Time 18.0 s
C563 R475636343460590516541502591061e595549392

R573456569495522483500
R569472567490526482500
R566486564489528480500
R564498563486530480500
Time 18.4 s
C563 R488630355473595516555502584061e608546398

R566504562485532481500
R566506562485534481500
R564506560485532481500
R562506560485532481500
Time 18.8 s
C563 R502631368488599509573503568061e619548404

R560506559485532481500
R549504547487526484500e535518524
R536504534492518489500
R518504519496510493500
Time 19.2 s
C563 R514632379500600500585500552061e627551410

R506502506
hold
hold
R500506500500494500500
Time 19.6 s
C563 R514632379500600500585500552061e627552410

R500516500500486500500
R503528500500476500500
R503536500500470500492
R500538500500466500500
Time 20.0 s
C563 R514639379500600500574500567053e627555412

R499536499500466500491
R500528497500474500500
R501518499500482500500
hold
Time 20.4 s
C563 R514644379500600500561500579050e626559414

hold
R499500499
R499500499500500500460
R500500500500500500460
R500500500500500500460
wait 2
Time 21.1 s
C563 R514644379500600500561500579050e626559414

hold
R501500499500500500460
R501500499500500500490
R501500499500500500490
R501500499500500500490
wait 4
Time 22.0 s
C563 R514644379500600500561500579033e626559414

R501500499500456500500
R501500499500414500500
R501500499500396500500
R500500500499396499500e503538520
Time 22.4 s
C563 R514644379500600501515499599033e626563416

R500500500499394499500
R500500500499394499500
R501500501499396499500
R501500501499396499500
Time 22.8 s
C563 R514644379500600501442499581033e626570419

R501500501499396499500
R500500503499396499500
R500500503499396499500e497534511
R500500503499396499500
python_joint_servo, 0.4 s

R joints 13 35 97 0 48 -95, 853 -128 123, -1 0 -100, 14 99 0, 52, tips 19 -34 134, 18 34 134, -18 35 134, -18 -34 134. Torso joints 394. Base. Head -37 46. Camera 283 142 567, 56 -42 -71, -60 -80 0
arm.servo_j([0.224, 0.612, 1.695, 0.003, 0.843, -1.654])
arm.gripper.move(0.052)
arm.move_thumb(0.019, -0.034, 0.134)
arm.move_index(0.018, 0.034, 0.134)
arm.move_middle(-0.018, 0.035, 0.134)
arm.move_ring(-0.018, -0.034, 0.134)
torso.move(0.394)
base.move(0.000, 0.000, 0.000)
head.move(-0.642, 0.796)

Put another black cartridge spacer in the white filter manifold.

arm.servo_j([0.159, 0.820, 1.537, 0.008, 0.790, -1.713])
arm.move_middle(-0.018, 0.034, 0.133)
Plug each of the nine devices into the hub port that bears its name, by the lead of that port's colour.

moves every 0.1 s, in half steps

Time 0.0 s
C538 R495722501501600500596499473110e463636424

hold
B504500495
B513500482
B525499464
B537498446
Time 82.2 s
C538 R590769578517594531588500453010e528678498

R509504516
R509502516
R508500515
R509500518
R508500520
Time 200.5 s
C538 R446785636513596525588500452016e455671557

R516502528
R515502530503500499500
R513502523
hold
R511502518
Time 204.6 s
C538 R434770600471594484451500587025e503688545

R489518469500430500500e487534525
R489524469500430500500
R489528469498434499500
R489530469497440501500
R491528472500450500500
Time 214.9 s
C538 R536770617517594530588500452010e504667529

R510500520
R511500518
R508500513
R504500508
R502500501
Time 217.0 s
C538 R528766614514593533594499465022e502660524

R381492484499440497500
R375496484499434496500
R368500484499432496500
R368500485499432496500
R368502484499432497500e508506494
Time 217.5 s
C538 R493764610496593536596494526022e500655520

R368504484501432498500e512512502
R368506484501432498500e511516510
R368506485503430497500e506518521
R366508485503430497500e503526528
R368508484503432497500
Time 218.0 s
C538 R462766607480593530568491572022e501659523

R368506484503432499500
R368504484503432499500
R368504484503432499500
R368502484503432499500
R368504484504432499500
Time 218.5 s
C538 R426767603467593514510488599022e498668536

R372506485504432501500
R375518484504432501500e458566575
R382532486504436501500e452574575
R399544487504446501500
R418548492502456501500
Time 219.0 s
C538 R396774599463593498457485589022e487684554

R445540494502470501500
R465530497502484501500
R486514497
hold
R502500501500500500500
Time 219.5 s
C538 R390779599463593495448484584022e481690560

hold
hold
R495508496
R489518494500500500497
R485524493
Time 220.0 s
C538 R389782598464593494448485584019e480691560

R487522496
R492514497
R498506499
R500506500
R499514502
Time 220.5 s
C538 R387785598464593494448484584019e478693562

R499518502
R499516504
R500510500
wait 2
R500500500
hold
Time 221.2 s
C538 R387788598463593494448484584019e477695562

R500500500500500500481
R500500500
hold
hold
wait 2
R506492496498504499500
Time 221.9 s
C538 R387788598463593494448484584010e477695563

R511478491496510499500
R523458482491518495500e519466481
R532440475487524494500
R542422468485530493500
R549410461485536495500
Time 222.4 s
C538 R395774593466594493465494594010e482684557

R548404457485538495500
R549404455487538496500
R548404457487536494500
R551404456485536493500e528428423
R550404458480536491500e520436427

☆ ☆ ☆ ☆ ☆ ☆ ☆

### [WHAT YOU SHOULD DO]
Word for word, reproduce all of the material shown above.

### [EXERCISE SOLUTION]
Time 18.0 s
C563 R475636343460590516541502591061e595549392

R573456569495522483500
R569472567490526482500
R566486564489528480500
R564498563486530480500
Time 18.4 s
C563 R488630355473595516555502584061e608546398

R566504562485532481500
R566506562485534481500
R564506560485532481500
R562506560485532481500
Time 18.8 s
C563 R502631368488599509573503568061e619548404

R560506559485532481500
R549504547487526484500e535518524
R536504534492518489500
R518504519496510493500
Time 19.2 s
C563 R514632379500600500585500552061e627551410

R506502506
hold
hold
R500506500500494500500
Time 19.6 s
C563 R514632379500600500585500552061e627552410

R500516500500486500500
R503528500500476500500
R503536500500470500492
R500538500500466500500
Time 20.0 s
C563 R514639379500600500574500567053e627555412

R499536499500466500491
R500528497500474500500
R501518499500482500500
hold
Time 20.4 s
C563 R514644379500600500561500579050e626559414

hold
R499500499
R499500499500500500460
R500500500500500500460
R500500500500500500460
wait 2
Time 21.1 s
C563 R514644379500600500561500579050e626559414

hold
R501500499500500500460
R501500499500500500490
R501500499500500500490
R501500499500500500490
wait 4
Time 22.0 s
C563 R514644379500600500561500579033e626559414

R501500499500456500500
R501500499500414500500
R501500499500396500500
R500500500499396499500e503538520
Time 22.4 s
C563 R514644379500600501515499599033e626563416

R500500500499394499500
R500500500499394499500
R501500501499396499500
R501500501499396499500
Time 22.8 s
C563 R514644379500600501442499581033e626570419

R501500501499396499500
R500500503499396499500
R500500503499396499500e497534511
R500500503499396499500
python_joint_servo, 0.4 s

R joints 13 35 97 0 48 -95, 853 -128 123, -1 0 -100, 14 99 0, 52, tips 19 -34 134, 18 34 134, -18 35 134, -18 -34 134. Torso joints 394. Base. Head -37 46. Camera 283 142 567, 56 -42 -71, -60 -80 0
arm.servo_j([0.224, 0.612, 1.695, 0.003, 0.843, -1.654])
arm.gripper.move(0.052)
arm.move_thumb(0.019, -0.034, 0.134)
arm.move_index(0.018, 0.034, 0.134)
arm.move_middle(-0.018, 0.035, 0.134)
arm.move_ring(-0.018, -0.034, 0.134)
torso.move(0.394)
base.move(0.000, 0.000, 0.000)
head.move(-0.642, 0.796)

Put another black cartridge spacer in the white filter manifold.

arm.servo_j([0.159, 0.820, 1.537, 0.008, 0.790, -1.713])
arm.move_middle(-0.018, 0.034, 0.133)
Plug each of the nine devices into the hub port that bears its name, by the lead of that port's colour.

moves every 0.1 s, in half steps

Time 0.0 s
C538 R495722501501600500596499473110e463636424

hold
B504500495
B513500482
B525499464
B537498446
Time 82.2 s
C538 R590769578517594531588500453010e528678498

R509504516
R509502516
R508500515
R509500518
R508500520
Time 200.5 s
C538 R446785636513596525588500452016e455671557

R516502528
R515502530503500499500
R513502523
hold
R511502518
Time 204.6 s
C538 R434770600471594484451500587025e503688545

R489518469500430500500e487534525
R489524469500430500500
R489528469498434499500
R489530469497440501500
R491528472500450500500
Time 214.9 s
C538 R536770617517594530588500452010e504667529

R510500520
R511500518
R508500513
R504500508
R502500501
Time 217.0 s
C538 R528766614514593533594499465022e502660524

R381492484499440497500
R375496484499434496500
R368500484499432496500
R368500485499432496500
R368502484499432497500e508506494
Time 217.5 s
C538 R493764610496593536596494526022e500655520

R368504484501432498500e512512502
R368506484501432498500e511516510
R368506485503430497500e506518521
R366508485503430497500e503526528
R368508484503432497500
Time 218.0 s
C538 R462766607480593530568491572022e501659523

R368506484503432499500
R368504484503432499500
R368504484503432499500
R368502484503432499500
R368504484504432499500
Time 218.5 s
C538 R426767603467593514510488599022e498668536

R372506485504432501500
R375518484504432501500e458566575
R382532486504436501500e452574575
R399544487504446501500
R418548492502456501500
Time 219.0 s
C538 R396774599463593498457485589022e487684554

R445540494502470501500
R465530497502484501500
R486514497
hold
R502500501500500500500
Time 219.5 s
C538 R390779599463593495448484584022e481690560

hold
hold
R495508496
R489518494500500500497
R485524493
Time 220.0 s
C538 R389782598464593494448485584019e480691560

R487522496
R492514497
R498506499
R500506500
R499514502
Time 220.5 s
C538 R387785598464593494448484584019e478693562

R499518502
R499516504
R500510500
wait 2
R500500500
hold
Time 221.2 s
C538 R387788598463593494448484584019e477695562

R500500500500500500481
R500500500
hold
hold
wait 2
R506492496498504499500
Time 221.9 s
C538 R387788598463593494448484584010e477695563

R511478491496510499500
R523458482491518495500e519466481
R532440475487524494500
R542422468485530493500
R549410461485536495500
Time 222.4 s
C538 R395774593466594493465494594010e482684557

R548404457485538495500
R549404455487538496500
R548404457487536494500
R551404456485536493500e528428423
R550404458480536491500e520436427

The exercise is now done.